It had long been known that endothelial cells (thin, flat cells that form the interior layer of the entire circulatory system, from the heart to the tiniest capillaries) accumulate inside prosthetic arteries, where they play a crucial role in the healing process. Microfilaments in the endothelial layer, in both natural and artificial arteries, help the vessels withstand the shear stress of blood flow.
Surgeons prefer to use a segment of vein taken from elsewhere in a patient’s body when it is necessary to create a detour around a natural artery that has become clogged with plaque. When a natural vein is not available, vessels made of synthetic fabric are used as substitute grafts. Dr. Lester R. Sauvage, founder of the Hope Heart Institute in Seattle, was a pioneer in the development of artificial vessels. The Sauvage graft, made of Dacron and patented in 1971, is still widely used in cardiovascular surgery.
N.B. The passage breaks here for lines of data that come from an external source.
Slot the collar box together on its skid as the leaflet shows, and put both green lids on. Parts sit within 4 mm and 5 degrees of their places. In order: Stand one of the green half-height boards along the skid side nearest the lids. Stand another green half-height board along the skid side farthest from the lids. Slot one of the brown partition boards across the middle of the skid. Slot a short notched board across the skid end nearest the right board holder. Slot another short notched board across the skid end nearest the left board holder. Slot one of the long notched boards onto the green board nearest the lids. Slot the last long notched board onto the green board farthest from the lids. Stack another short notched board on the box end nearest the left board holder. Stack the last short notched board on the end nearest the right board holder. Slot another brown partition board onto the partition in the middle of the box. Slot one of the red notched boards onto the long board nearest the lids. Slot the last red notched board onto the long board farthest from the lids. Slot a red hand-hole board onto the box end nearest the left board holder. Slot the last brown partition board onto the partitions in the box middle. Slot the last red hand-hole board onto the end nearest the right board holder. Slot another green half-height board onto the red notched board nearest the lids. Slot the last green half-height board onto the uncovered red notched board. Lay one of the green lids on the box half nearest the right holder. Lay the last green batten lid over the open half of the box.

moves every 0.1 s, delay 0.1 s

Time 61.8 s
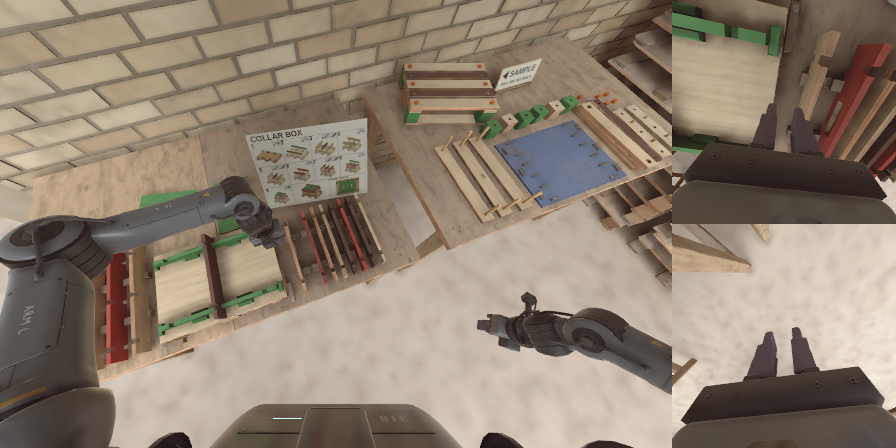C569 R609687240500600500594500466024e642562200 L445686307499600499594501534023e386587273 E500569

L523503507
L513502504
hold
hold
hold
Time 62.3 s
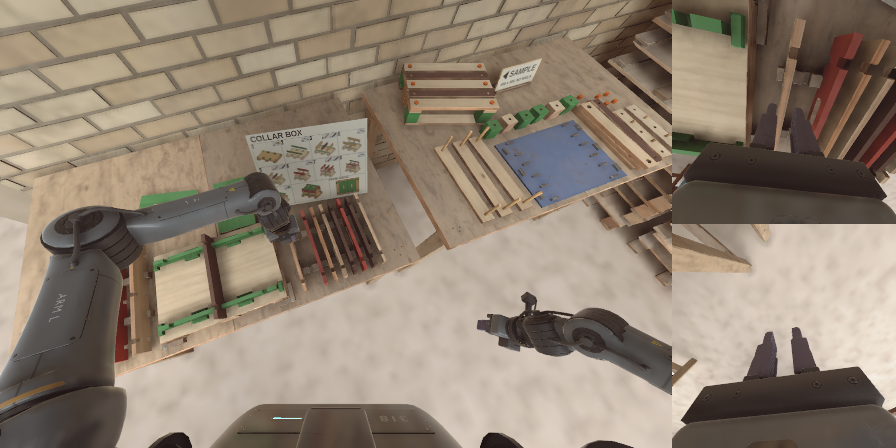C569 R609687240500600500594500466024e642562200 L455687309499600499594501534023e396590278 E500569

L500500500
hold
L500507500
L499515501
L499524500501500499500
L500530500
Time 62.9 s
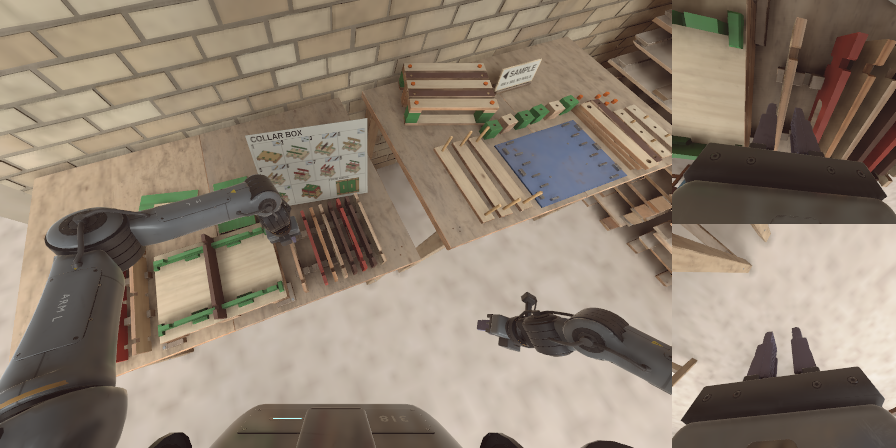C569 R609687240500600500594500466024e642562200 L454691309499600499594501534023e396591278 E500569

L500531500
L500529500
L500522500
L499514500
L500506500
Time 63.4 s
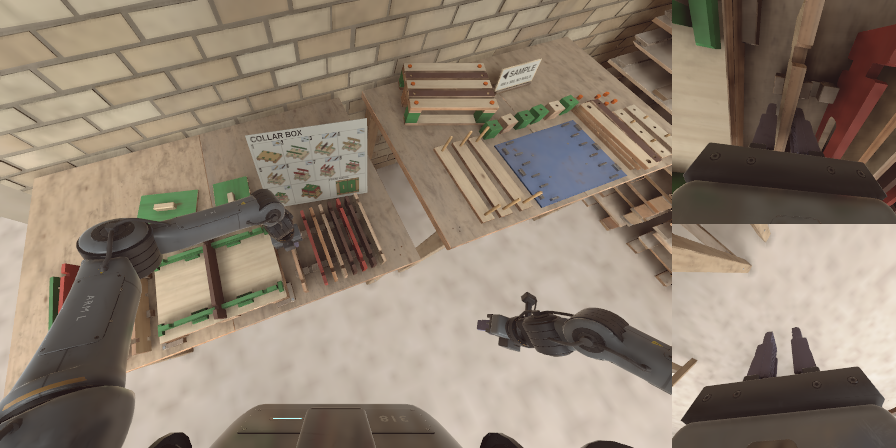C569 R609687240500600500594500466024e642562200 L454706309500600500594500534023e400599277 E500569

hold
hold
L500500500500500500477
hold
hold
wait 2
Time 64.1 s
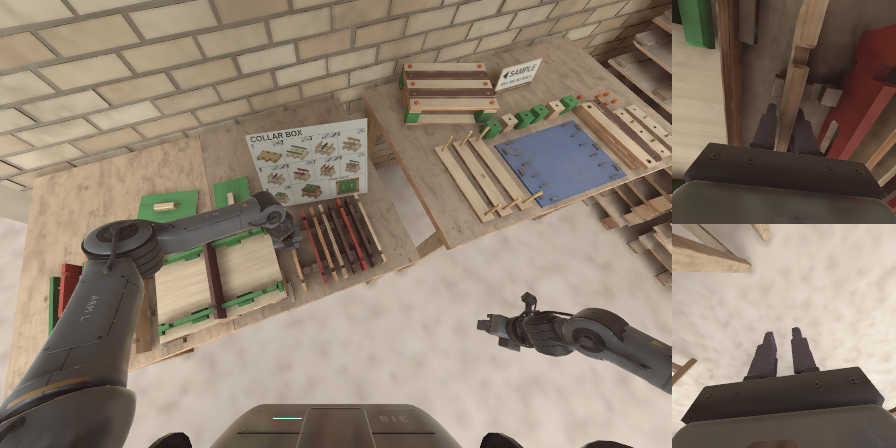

Like most other researchers, Sauvage assumed that the grafts worked because the porosity of the knitted polyester fabric allowed endothelial cells to migrate easily from adjacent tissues. The "through-wall" theory was the most widely accepted explanation of the healing mechanism. The "pannus" (for flap) theory held that the cells moved into the graft from the two ends of the natural blood vessel into which it had been placed.
In the early 1990s, Hope Institute scientists Qun Shi and Moses Hong-De Wu began to look more carefully at the source of the cells. In one experiment, they covered the outer surface of artificial arteries with silicone rubber, which endothelial cells could not penetrate. The arteries were then implanted in animals. If there were no cells in the arteries after removal, it would prove that the source was outside the grafts.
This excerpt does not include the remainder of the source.